Pemerintah Provinsi DKI Jakarta resmi menjalin kolaborasi strategis dengan Kota Milan, Italia, guna memperkokoh status Jakarta sebagai kota global melalui penguatan sektor budaya. Program bertajuk Leadership Exchange Programme Jakarta–Milan ini berlangsung pada 9-16 Mei 2026 dengan dihadiri langsung oleh Wakil Gubernur DKI Jakarta Rano Karno.

Kemitraan internasional tersebut difasilitasi oleh World Cities Culture Forum sebagai wadah pertukaran gagasan dalam mengelola kebijakan publik berbasis seni. Sebagaimana dilansir dari Megapolitan, Jakarta menjadi bagian dari 19 kota di dunia yang terpilih dalam program prestisius tahun ini.

Wakil Gubernur DKI Jakarta Rano Karno menjelaskan bahwa inisiatif ini menitikberatkan pada pengembangan ruang kota melalui aktivasi seni dan budaya.
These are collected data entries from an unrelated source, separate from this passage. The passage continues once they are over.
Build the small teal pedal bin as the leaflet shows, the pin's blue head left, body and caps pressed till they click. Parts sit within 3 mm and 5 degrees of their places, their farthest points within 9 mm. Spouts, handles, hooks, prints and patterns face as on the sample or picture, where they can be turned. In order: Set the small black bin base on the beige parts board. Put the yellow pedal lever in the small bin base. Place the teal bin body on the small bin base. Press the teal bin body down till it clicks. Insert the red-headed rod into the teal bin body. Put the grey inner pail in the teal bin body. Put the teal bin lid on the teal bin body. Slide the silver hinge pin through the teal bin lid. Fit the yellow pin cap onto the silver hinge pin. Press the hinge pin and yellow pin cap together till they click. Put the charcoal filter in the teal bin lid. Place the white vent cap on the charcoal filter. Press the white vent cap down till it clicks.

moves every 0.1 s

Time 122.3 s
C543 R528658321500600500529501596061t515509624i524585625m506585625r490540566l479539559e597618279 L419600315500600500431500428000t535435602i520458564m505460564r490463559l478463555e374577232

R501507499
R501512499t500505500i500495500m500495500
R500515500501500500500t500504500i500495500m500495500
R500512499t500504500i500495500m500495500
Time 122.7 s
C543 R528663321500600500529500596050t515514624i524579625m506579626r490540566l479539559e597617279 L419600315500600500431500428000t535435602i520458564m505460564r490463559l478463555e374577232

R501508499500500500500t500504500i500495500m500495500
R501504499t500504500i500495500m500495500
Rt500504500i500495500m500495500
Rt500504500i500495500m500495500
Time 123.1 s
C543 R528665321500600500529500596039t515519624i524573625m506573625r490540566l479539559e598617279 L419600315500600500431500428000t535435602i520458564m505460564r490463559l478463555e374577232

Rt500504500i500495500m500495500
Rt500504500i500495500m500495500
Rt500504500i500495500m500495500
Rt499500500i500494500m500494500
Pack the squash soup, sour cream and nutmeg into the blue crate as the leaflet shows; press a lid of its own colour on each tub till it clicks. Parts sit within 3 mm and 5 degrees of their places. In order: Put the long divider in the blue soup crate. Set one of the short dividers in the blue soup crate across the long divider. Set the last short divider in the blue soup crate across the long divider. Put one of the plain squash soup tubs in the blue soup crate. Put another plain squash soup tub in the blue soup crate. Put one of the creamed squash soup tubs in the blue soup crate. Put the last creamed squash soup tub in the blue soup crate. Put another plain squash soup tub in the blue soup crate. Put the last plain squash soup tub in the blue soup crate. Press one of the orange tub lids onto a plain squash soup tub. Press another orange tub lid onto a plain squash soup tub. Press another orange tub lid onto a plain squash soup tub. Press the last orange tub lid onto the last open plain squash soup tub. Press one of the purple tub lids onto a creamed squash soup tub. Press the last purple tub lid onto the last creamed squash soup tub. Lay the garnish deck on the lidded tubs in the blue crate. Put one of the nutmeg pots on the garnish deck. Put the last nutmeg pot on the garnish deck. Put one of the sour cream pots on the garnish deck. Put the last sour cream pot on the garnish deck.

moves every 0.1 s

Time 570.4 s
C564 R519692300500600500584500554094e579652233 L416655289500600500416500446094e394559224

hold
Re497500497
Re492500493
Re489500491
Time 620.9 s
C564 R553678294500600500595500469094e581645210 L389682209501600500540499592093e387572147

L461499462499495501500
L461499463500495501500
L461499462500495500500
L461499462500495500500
Jakarta secara khusus mengusung tema Public Art and Co-Creation yang mengedepankan prinsip kolaborasi dalam setiap karya seni di ruang publik.

"Program ini menjadi ruang pertukaran pengetahuan dan pengalaman antara Jakarta dan Milan dalam pengembangan kebijakan budaya, seni publik, serta aktivasi ruang kota," kata Rano Karno, Wakil Gubernur DKI Jakarta.

Pihak delegasi Jakarta berfokus mempelajari strategi Pemerintah Kota Milan dalam merevitalisasi kawasan bersejarah dan museum agar tetap relevan bagi masyarakat. Fokus utama diskusi mencakup pengelolaan infrastruktur budaya agar mampu menarik minat wisatawan sekaligus menjadi pusat aktivitas warga lokal.

"Jakarta ingin menghadirkan ruang publik yang hidup melalui seni dan budaya, sekaligus membuka ruang kolaborasi kreatif bagi masyarakat dan seniman Jakarta," kata Rano Karno, Wakil Gubernur DKI Jakarta.

Selain urusan estetika kota, kedua belah pihak memperluas cakupan diskusi pada isu ketahanan pangan perkotaan. Pembahasan meliputi modernisasi sistem distribusi pangan, upaya pengurangan limbah makanan, hingga optimalisasi pertanian perkotaan atau urban farming.

Upaya ini diharapkan dapat memberikan dampak nyata pada pertumbuhan ekonomi kreatif dan penguatan identitas kota di mata internasional. Rano menekankan bahwa esensi kota global terletak pada kualitas interaksi dan kebanggaan masyarakat terhadap ruang hidup mereka.

"Kota global bukan hanya soal gedung tinggi dan infrastruktur modern, tetapi juga tentang bagaimana masyarakatnya memiliki ruang untuk berekspresi, berinteraksi, dan merasa bangga terhadap identitas kotanya," ujar Rano Karno, Wakil Gubernur DKI Jakarta.

Sebagai tindak lanjut dari pertemuan ini, Jakarta dan Milan dijadwalkan bakal menggelar proyek instalasi seni publik bersama pada Juli 2026. Agenda tersebut direncanakan melibatkan para seniman dari kedua kota untuk berkolaborasi menciptakan karya di sejumlah titik ruang publik Jakarta.